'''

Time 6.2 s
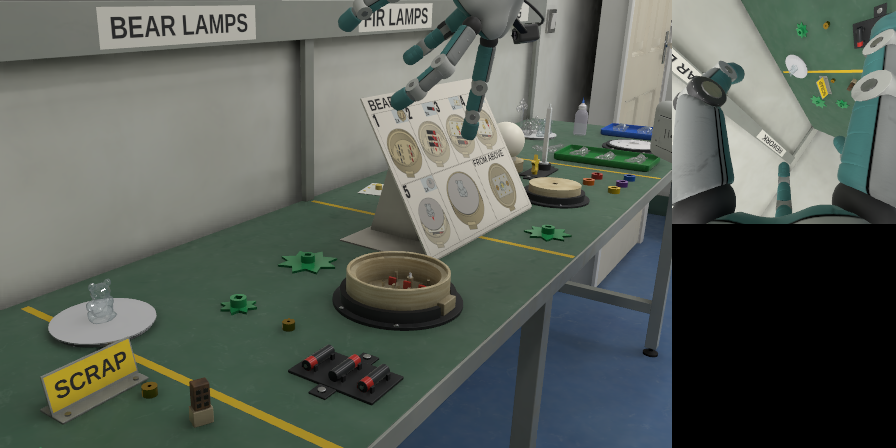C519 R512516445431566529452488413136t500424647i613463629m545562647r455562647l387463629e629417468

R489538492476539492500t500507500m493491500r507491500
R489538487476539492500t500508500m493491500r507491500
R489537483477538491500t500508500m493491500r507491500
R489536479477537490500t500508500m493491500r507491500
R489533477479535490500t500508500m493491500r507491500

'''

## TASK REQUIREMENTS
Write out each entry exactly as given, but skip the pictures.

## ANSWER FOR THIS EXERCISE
Time 6.2 s
C519 R512516445431566529452488413136t500424647i613463629m545562647r455562647l387463629e629417468

R489538492476539492500t500507500m493491500r507491500
R489538487476539492500t500508500m493491500r507491500
R489537483477538491500t500508500m493491500r507491500
R489536479477537490500t500508500m493491500r507491500
R489533477479535490500t500508500m493491500r507491500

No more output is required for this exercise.